HIS HONOUR:  The applicants have succeeded in obtaining orders
against the respondent as a result of a series of acts of
contempt of orders obtained by them over a period commencing
on 16 April 2010 and, in fact, continuing up until now.  They
seek their costs of their applications on an indemnity basis.
It is submitted on behalf of the respondent that their
motivations are by no means limited to upholding the authority
of the Court or matters of public interest.  Other submissions
adverse to them are set out in the written submissions made on
behalf of the respondent.

It seems to me that the proceedings commenced at a time when
the respondent had commenced to breach the order made on
7 April 2010 and clearly with a view to ensuring future
compliance.  Warning was given to the respondent coupled with
a threat to commence proceedings if he did not desist.  He
continued his conduct in the face of that warning, and
proceedings were commenced.  As time went by it was apparent,
notwithstanding findings made against him, that he was
continuing with his conduct, and allegations about that were
added to the allegations initially raised against him.  While
as things have turned out, coercion has ceased to be a
matter of primary concern in these proceedings, it may
perhaps fairly be said that is only as a result of the
respondent's consent given today to an order enabling the
removal of his cattle from the properties mentioned in the
order dated 11 June 2010.  In any event, there is a
significant public interest in upholding the authority of the
Court.

That was recognised by Gillard J in Law Institute of Victoria
Limited v Nagle [2005] VSC 47 at [26]. It was also recognised
by Chesterman J, as his Honour then was, in Evenco Pty Ltd v.
Amalgamated Society of Carpenters, Joiners, Bricklayers and
Plasterers of Australasia Union of Employees, Queensland (1999) QSC 77 at [4]-[6]. It has at times been recognised that an order for indemnity costs is also part of the punishment appropriately imposed on a person who acts in breach of orders of a Court.

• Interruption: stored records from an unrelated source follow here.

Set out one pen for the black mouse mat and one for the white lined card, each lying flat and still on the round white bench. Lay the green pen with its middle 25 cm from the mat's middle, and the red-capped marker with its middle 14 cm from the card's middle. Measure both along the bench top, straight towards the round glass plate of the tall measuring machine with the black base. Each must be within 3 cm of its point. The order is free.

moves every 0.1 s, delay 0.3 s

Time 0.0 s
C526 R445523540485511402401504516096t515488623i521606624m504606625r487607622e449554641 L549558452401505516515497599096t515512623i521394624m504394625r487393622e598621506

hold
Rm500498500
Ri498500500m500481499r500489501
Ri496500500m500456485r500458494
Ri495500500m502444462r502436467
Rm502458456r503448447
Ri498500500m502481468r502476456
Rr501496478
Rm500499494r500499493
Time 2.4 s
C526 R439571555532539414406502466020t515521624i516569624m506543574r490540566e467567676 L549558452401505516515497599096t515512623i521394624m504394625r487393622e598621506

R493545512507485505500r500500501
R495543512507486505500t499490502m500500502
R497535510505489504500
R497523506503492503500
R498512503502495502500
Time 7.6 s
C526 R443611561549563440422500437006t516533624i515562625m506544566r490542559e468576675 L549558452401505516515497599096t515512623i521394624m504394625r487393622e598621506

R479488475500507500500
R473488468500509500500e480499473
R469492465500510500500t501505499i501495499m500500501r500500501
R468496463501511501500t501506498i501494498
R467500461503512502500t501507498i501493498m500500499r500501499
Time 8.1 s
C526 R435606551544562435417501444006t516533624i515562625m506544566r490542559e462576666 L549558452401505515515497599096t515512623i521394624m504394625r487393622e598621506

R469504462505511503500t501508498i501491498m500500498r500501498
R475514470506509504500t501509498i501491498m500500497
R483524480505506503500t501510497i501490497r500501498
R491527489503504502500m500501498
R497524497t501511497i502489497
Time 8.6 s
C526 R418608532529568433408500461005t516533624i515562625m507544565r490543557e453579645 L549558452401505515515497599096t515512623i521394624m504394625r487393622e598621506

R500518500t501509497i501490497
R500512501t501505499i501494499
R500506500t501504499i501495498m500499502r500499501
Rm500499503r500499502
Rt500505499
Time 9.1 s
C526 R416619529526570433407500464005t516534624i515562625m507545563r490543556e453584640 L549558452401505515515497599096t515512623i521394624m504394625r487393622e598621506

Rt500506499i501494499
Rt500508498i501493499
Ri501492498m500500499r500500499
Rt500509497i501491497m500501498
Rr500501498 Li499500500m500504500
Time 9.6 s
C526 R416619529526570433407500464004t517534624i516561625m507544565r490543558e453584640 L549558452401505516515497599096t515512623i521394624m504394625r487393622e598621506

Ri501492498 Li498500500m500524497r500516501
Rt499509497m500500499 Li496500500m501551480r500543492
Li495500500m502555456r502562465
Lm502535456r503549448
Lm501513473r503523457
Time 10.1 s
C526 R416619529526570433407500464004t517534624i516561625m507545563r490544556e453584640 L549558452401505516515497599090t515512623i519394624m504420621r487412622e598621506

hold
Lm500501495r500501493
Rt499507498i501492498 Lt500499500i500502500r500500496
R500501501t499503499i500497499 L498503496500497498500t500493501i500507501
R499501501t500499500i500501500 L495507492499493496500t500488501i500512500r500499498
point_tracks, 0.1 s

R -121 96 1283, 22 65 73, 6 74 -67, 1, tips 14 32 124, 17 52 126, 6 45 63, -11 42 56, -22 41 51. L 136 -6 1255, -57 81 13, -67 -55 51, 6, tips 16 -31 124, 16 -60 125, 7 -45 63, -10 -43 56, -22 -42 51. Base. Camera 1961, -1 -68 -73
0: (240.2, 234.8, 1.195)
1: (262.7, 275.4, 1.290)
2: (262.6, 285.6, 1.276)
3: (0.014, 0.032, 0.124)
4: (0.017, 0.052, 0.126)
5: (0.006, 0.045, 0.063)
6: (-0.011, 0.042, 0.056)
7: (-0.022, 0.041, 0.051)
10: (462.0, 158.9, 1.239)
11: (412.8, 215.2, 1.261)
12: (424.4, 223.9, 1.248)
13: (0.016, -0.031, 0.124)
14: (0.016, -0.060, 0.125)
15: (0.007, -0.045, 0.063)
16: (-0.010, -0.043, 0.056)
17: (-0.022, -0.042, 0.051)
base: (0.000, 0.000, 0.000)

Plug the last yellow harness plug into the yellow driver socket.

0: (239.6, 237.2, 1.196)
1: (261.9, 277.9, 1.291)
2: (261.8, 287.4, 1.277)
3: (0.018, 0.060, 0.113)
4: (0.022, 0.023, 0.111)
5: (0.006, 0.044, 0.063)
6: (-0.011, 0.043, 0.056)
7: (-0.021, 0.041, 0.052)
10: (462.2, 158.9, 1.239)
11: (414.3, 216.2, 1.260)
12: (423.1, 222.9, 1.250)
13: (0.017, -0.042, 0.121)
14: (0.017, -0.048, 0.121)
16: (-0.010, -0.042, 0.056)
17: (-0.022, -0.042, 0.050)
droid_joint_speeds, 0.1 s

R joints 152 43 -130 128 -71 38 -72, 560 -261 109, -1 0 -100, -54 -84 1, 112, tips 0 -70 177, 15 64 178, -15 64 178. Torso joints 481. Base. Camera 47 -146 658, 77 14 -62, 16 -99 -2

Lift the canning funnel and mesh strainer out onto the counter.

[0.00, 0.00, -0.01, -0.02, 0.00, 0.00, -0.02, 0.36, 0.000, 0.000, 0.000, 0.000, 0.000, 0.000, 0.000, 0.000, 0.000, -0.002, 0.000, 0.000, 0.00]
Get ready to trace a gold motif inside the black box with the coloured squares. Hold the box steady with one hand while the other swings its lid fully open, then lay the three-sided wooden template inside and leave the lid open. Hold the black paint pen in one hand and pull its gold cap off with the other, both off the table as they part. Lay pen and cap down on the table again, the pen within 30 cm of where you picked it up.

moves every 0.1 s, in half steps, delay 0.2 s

In my view, this is an appropriate case in which to order the
respondent pay the applicant's costs of these three applications including reserved costs on an indemnity basis.
Their conduct in bringing these proceedings, in my view,
appropriately provides support for the authority of the Court
in making orders.  That is a matter of considerable public
interest.

The continued disregard by the respondent of those orders, a
disregard which has continued up to the present, demonstrates
an unreasonableness in his conduct which would also justify an
award of costs on an indemnity basis.

Accordingly, I order the respondent pay the applicants' costs
of and incidental to these proceedings on an indemnity basis.

...

HIS HONOUR:  The order extends to the payment of any reserved
costs in relation to those three applications.